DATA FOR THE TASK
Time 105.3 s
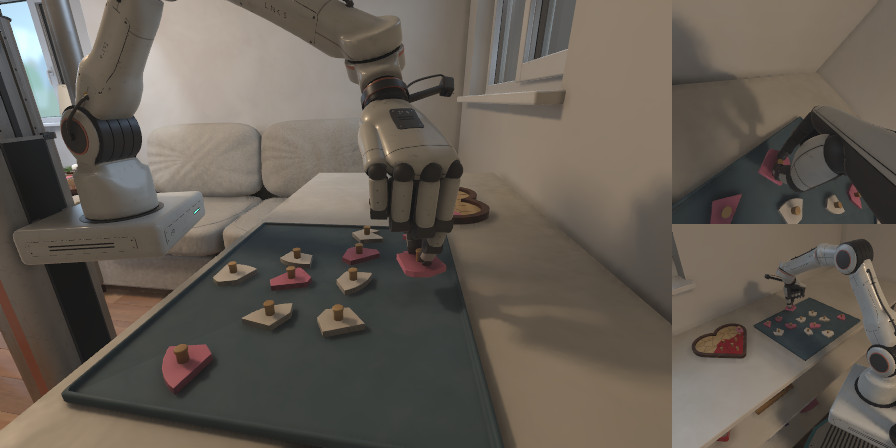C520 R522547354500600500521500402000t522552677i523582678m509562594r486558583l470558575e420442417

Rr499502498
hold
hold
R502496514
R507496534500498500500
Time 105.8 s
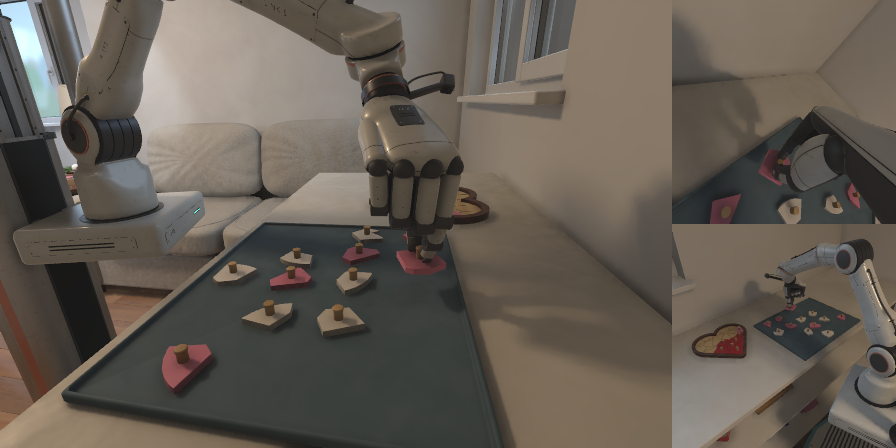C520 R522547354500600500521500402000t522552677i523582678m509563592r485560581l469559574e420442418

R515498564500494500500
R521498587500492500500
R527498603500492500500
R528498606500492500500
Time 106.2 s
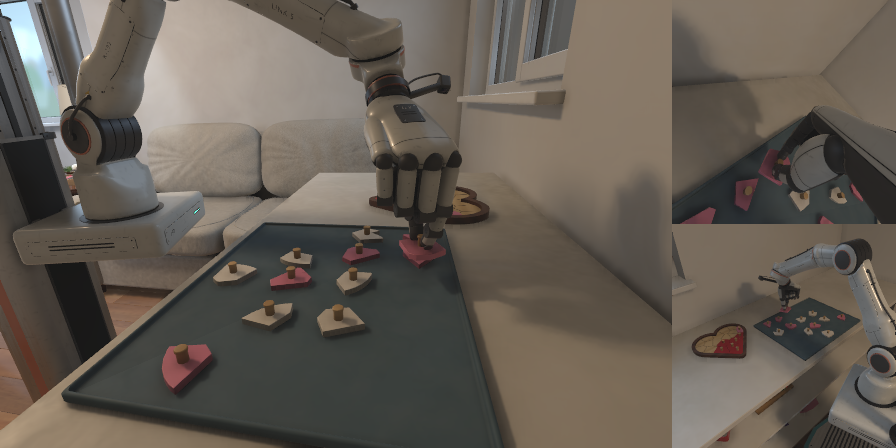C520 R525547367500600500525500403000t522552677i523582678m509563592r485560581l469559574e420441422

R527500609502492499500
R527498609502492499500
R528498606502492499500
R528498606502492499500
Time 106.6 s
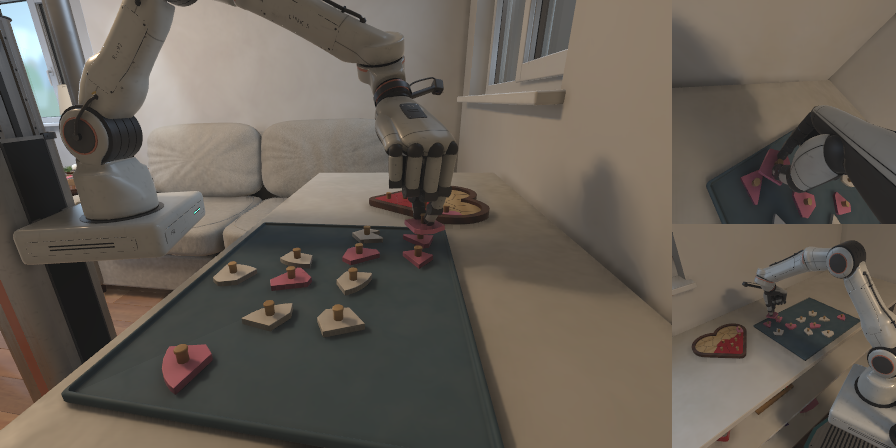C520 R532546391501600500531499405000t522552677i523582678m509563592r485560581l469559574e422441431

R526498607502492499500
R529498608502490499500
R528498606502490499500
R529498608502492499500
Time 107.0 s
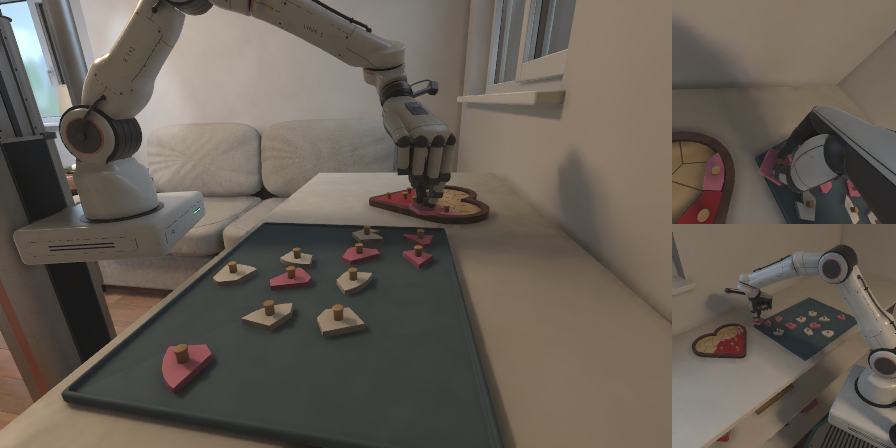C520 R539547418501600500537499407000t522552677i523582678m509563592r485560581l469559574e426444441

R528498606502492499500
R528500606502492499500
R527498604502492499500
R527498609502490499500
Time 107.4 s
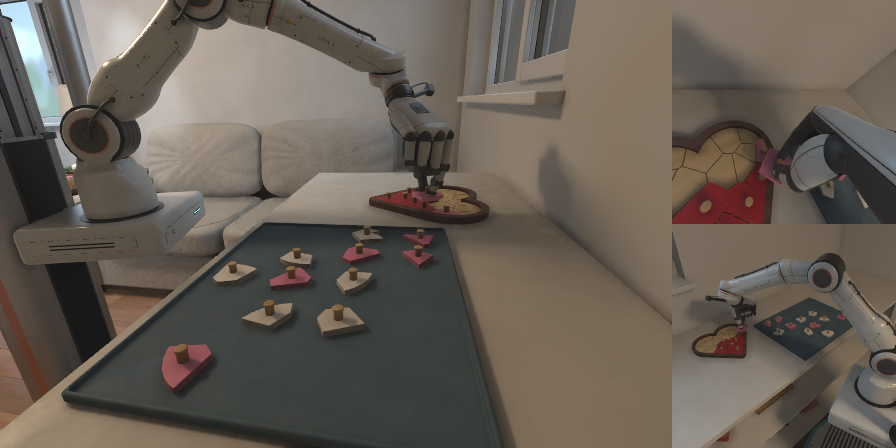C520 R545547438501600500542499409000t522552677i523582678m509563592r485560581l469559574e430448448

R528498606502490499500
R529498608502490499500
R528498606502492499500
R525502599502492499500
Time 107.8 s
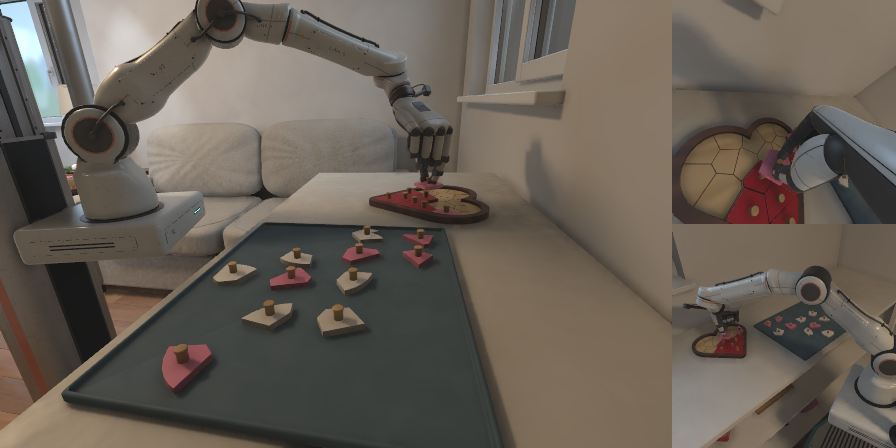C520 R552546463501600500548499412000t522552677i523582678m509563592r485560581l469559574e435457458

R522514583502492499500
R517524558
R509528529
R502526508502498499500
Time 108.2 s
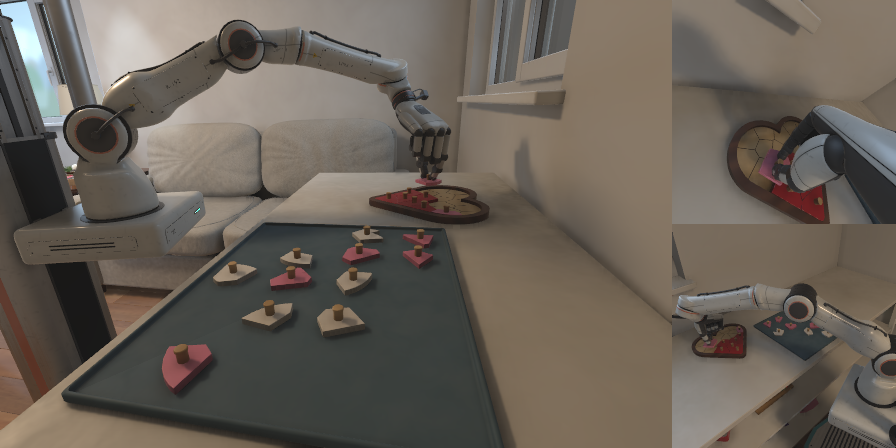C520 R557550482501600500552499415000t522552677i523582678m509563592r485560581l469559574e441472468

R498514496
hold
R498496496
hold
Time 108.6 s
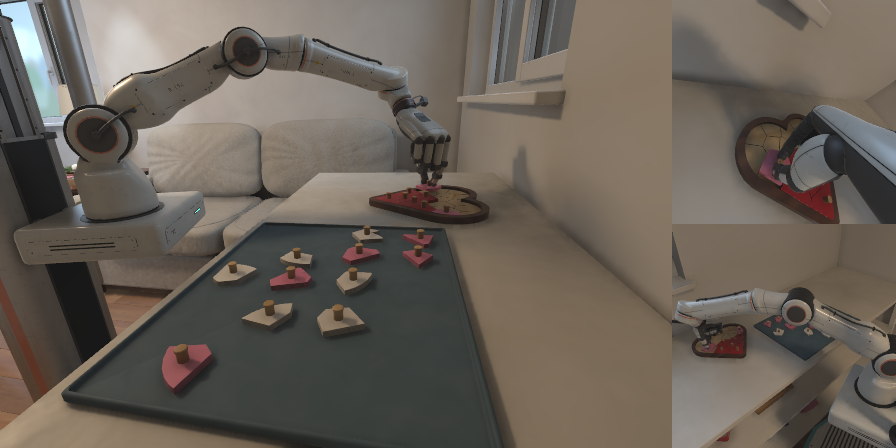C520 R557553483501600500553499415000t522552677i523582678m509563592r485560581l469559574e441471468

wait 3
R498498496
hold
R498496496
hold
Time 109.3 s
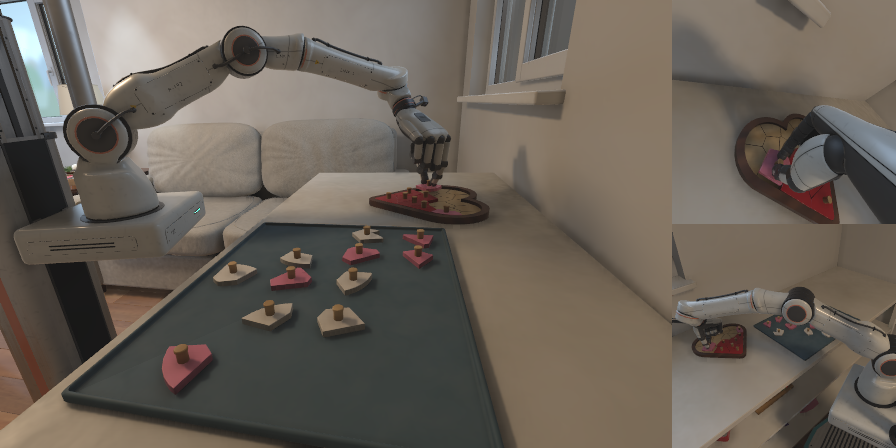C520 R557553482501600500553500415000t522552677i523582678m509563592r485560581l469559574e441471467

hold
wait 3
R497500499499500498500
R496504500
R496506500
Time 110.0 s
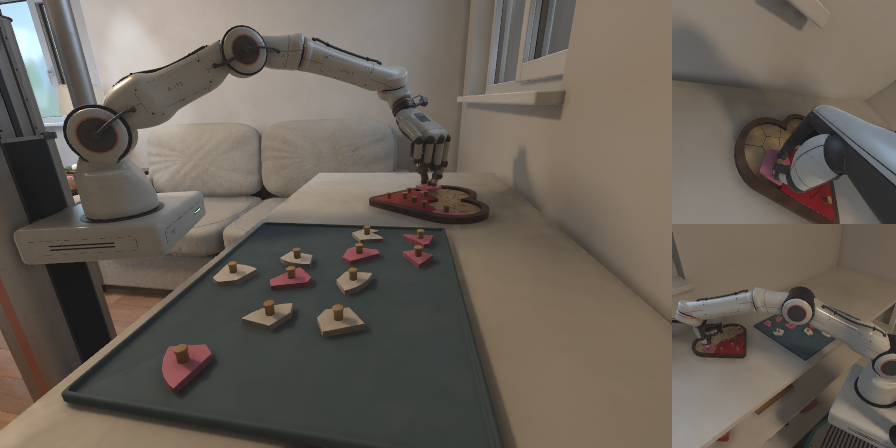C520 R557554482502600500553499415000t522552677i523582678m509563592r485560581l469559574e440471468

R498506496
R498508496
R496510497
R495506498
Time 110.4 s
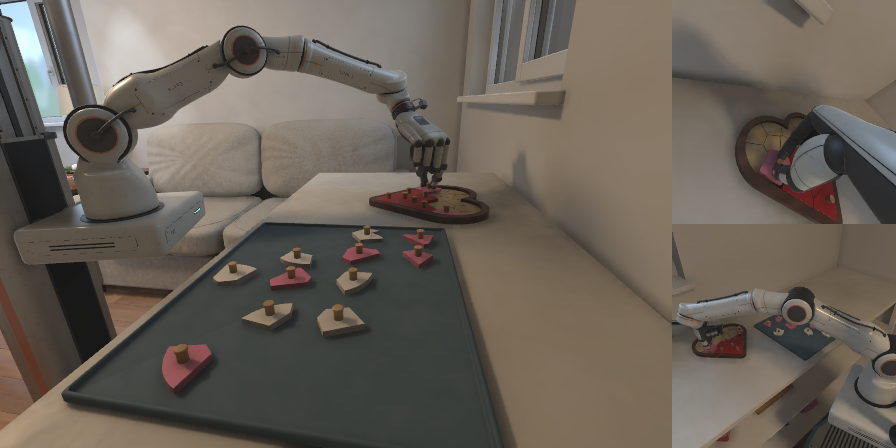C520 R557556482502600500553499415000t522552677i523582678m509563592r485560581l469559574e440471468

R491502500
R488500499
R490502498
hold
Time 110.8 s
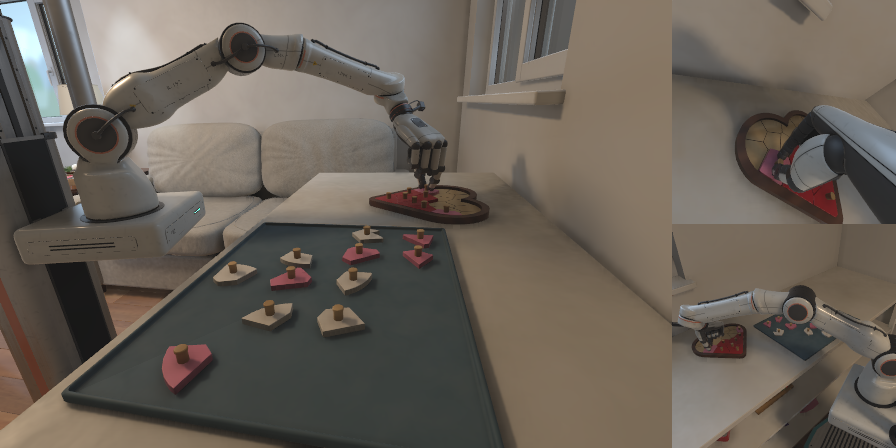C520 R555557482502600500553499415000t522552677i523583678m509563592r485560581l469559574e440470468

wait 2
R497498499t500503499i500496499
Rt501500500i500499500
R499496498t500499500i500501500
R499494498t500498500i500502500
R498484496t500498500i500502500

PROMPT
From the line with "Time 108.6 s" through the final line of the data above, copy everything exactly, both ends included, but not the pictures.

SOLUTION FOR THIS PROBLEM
Time 108.6 s
C520 R557553483501600500553499415000t522552677i523582678m509563592r485560581l469559574e441471468

wait 3
R498498496
hold
R498496496
hold
Time 109.3 s
C520 R557553482501600500553500415000t522552677i523582678m509563592r485560581l469559574e441471467

hold
wait 3
R497500499499500498500
R496504500
R496506500
Time 110.0 s
C520 R557554482502600500553499415000t522552677i523582678m509563592r485560581l469559574e440471468

R498506496
R498508496
R496510497
R495506498
Time 110.4 s
C520 R557556482502600500553499415000t522552677i523582678m509563592r485560581l469559574e440471468

R491502500
R488500499
R490502498
hold
Time 110.8 s
C520 R555557482502600500553499415000t522552677i523583678m509563592r485560581l469559574e440470468

wait 2
R497498499t500503499i500496499
Rt501500500i500499500
R499496498t500499500i500501500
R499494498t500498500i500502500
R498484496t500498500i500502500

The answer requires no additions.